J’ai donc décidé de commencer mon récit par l’évolution de la perception des ordinateurs il y a quarante ans, et de mentionner la relation étroite oubliée entre la culture des études de la guerre froide et la contre-culture des nouveaux communistes. Puis en utilisant Brand comme indice, d’abord la scène artistique des années 60 du 20ème siècle, puis le mouvement New Commune dans le Sud-Ouest, puis l’histoire des coulisses de la révolution informatique dans la région de la baie de San Francisco dans les années 70 du 20ème siècle, et enfin le monde de l’entreprise des années 80 et 90 du 20ème siècle. Dans le processus, je vais intercaler quelques détails du réseau et du forum Web que Brand a créés. Les lecteurs constateront que l’impact de Brand sur la perception des ordinateurs par les masses provient non seulement de son extraordinaire capacité à détecter les changements à la pointe de la société et de la technologie, mais aussi de la diversité et de la complexité des réseaux qu’il a assemblés. Je conclurai par un résumé de la stratégie entrepreneuriale de Brand et du lien répandu entre les ordinateurs et les communications informatiques et l’idéal de la contre-culture d’une société égalitaire, qui est devenu une caractéristique importante des structures de pouvoir de vie et de travail, sociales et culturelles de plus en plus en réseau.

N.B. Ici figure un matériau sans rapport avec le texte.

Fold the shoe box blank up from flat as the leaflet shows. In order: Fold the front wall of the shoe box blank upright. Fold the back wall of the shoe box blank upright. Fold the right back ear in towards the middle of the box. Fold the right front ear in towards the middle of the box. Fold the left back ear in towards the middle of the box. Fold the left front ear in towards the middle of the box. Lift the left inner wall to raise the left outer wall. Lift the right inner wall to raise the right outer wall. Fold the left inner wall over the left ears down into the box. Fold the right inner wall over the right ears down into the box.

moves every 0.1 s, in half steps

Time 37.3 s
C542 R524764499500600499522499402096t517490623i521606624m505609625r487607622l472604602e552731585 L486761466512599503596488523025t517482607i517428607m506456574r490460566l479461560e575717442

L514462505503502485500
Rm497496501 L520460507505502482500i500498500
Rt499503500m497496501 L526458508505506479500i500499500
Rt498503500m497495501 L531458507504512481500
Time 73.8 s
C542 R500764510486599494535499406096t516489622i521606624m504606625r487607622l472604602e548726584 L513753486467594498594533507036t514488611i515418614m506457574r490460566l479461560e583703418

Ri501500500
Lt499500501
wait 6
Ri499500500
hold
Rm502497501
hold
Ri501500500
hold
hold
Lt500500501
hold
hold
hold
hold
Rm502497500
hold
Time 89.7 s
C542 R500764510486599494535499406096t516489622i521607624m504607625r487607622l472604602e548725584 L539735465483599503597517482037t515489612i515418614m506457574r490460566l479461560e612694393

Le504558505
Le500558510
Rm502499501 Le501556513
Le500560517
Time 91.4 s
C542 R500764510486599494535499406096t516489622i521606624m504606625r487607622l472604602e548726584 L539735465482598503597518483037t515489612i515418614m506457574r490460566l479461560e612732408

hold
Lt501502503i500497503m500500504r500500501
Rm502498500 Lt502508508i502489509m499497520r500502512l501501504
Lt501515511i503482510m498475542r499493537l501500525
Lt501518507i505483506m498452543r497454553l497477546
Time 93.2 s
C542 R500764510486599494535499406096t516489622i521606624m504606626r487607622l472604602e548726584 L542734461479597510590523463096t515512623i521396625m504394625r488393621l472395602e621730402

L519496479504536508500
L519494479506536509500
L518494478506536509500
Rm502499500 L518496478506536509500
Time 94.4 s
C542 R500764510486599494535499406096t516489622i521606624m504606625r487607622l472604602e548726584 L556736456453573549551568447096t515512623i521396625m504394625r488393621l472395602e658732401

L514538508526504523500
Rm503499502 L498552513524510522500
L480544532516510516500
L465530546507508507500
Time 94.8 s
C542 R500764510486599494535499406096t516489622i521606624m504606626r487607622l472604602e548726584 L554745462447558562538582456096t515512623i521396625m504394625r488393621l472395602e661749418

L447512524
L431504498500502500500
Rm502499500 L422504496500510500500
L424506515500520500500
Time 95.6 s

Alors que le public a tendance à penser que ce modèle est le résultat d’une révolution dans la technologie informatique, je pense que le changement a eu lieu bien avant Internet, et même avant que les ordinateurs n’entrent dans les foyers des gens ordinaires. C’était après la Seconde Guerre mondiale, lorsque l’approche collaborative de la cybernétique et de la recherche militaire de la guerre froide a commencé à entrer en collision avec la vision de la contre-culture d’une société communaliste.